There is no denying that Christmas was the best day of the year when we were younger. But as we grow up and start to see Christmas for what it has really become, the glamour and excitement for the holiday admittedly fades. The gifts turn into bills and the lights lose their glow. Now we think of Christmas as a filled parking lots at the mall and endless papercuts from stuffing all of the Christmas card envelopes. The meaning of Christmas was lost the second that society started preferring presents to family.
As a little kid, all you can really think about is the jolly bearded man in the red suit that travels around the world delivering presents in one night via a reindeer-drawn sleigh. It was a series of raw anticipation: sending letter after letter to the North Pole, making sure you weren’t on the naughty list, perfecting the cookies and milk, and tracking Santa until he was on a direct route to your house.
The whole experience of being a little kid at Christmas is truly unlike any other. It is simply a magical time in your life, but it is an era that eventually comes to end. As you get older and that bearded man in the red suit fades away, the meaning of Christmas changes, and you realize what really matters to people.
I personally think that Christmas should act as a Thanksgiving part two. And what I mean by this is that the focus should be your family and spending quality time with the people you care about. Someone recently asked me what I wanted for Christmas this year, and I really could not come up with an answer for them. And this is not because I didn’t put any thought into what I wanted or needed, but rather because Christmas lists don’t have the excitement to them that they used to have.
Admittedly, opening gifts on Christmas is great, no one can deny that. But to me, that’s not what really Christmas is all about now. Christmas nowadays is driven by consumerism and the obsession about getting the best gift for the best price. This is all well and good, but the focus is too much on making someone happy through what you bought them and not enough on how spending time with them should be enough. How much money you can spend does not equate to happiness, but that’s just how society is now, and it is sad.
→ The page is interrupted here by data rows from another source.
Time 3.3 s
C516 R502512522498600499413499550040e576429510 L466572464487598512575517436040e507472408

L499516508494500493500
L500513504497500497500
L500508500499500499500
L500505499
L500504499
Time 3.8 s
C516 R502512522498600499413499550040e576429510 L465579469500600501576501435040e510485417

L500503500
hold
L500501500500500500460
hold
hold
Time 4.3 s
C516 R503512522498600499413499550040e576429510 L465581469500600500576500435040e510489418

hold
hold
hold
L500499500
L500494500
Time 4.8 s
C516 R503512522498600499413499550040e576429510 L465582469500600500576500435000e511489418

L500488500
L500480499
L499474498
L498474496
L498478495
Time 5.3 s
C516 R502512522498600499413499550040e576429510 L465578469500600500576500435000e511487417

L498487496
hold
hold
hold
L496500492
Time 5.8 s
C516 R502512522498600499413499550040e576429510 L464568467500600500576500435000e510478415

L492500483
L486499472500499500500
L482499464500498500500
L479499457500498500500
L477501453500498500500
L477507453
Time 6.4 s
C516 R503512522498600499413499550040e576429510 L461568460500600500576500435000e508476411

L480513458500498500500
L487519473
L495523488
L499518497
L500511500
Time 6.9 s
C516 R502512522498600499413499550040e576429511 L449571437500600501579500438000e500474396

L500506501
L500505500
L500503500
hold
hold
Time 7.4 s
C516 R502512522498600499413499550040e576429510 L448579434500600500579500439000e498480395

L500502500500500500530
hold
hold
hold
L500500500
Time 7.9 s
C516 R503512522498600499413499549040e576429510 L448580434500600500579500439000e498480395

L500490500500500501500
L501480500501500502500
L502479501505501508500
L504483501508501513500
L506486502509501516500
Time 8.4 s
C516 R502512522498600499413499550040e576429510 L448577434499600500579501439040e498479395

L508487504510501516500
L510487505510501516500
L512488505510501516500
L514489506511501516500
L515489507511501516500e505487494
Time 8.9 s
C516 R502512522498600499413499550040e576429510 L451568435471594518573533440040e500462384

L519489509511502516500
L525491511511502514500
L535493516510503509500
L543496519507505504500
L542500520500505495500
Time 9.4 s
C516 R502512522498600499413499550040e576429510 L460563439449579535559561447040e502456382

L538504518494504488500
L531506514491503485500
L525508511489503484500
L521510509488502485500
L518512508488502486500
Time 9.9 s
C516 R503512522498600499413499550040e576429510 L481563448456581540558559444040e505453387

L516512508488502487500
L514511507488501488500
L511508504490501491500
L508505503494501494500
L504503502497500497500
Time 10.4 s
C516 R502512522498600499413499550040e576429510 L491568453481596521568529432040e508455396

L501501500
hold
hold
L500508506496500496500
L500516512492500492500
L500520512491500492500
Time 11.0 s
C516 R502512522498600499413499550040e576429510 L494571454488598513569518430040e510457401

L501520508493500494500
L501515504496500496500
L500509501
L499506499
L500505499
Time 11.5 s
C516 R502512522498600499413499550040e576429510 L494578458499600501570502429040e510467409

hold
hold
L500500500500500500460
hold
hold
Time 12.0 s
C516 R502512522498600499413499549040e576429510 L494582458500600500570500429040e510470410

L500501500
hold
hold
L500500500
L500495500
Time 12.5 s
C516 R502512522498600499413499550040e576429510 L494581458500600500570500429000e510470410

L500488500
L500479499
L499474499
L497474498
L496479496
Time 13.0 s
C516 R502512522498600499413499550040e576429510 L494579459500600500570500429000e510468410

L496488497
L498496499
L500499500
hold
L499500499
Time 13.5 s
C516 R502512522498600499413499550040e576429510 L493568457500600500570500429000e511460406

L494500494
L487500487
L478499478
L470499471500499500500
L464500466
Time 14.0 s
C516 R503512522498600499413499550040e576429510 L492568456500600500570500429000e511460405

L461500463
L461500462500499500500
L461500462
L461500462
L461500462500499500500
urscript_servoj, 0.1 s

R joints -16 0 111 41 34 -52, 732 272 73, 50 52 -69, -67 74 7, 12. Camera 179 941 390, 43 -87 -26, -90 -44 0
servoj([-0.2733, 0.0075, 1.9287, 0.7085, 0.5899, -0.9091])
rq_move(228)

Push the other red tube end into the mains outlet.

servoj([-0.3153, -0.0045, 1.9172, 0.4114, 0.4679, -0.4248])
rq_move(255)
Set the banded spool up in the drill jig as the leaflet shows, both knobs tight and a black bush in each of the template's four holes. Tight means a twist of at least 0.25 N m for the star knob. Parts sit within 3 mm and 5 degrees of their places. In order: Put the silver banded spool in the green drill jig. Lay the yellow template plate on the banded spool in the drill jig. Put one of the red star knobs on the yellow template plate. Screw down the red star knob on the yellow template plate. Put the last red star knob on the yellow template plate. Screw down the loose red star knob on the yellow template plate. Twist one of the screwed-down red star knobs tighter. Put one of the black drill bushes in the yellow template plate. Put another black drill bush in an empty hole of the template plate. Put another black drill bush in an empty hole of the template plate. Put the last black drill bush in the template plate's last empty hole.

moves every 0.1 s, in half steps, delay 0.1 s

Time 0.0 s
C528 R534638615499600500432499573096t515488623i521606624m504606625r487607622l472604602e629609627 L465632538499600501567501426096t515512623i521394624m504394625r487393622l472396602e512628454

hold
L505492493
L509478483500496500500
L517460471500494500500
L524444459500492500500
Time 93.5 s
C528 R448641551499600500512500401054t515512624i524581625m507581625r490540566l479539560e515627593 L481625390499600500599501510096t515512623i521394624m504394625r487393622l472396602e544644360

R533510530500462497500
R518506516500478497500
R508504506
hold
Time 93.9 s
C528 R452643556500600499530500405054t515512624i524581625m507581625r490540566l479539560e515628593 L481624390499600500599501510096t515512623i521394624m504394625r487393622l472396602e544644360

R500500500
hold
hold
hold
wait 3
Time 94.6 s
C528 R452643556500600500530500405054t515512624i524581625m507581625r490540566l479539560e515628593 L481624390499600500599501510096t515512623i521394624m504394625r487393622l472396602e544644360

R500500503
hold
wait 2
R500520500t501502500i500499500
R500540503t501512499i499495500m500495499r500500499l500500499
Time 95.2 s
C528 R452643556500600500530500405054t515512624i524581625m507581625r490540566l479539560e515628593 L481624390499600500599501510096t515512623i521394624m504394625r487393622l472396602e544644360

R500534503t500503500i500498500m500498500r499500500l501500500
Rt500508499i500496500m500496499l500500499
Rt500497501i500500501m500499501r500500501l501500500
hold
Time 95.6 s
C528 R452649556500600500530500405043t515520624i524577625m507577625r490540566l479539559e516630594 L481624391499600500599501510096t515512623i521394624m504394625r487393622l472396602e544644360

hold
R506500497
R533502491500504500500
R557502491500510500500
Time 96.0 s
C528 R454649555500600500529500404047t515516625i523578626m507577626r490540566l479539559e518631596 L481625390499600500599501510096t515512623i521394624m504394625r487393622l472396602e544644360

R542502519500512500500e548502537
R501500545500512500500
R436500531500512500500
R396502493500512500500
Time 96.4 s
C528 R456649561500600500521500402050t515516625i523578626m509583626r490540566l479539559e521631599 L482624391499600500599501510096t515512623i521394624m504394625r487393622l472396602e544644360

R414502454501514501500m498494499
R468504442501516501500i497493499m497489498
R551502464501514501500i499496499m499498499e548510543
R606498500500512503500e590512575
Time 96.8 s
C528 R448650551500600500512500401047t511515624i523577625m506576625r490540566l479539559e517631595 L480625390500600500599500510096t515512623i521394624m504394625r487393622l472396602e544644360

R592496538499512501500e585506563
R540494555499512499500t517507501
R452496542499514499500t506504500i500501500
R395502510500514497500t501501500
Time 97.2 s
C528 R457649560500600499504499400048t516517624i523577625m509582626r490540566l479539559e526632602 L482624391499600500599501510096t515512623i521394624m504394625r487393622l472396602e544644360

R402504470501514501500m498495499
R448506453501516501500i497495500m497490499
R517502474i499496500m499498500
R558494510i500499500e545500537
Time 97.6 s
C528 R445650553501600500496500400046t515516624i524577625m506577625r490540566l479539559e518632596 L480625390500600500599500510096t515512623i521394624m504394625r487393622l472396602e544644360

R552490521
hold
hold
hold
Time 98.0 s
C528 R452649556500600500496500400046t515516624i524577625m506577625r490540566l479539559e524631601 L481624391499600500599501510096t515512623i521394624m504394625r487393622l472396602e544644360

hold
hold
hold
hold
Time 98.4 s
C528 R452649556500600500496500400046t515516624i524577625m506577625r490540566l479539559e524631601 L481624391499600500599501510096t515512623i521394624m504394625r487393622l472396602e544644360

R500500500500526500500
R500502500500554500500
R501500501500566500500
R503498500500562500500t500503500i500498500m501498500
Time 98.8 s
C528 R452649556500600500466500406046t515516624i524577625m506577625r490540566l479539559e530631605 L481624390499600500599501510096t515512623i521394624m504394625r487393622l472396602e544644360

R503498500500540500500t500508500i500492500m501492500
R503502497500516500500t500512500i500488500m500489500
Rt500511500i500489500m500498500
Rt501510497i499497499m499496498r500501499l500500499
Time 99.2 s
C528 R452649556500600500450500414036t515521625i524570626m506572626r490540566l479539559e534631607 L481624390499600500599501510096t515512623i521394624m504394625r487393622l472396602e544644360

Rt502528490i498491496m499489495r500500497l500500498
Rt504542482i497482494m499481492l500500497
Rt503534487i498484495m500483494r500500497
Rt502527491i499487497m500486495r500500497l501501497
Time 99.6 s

As a college kid who is away from home a majority of the year, I’m just happy to be home and around my family. I wish everyone looked at it as another holiday to celebrate with your family, but with so many people focusing on consumerism, it is hard to do that. That is why I miss being a little kid at Christmas the most. Not because of Santa or Rudolph or writing letters, but because as a little kid, you are oblivious to the fact that society has forgotten the meaning of Christmas.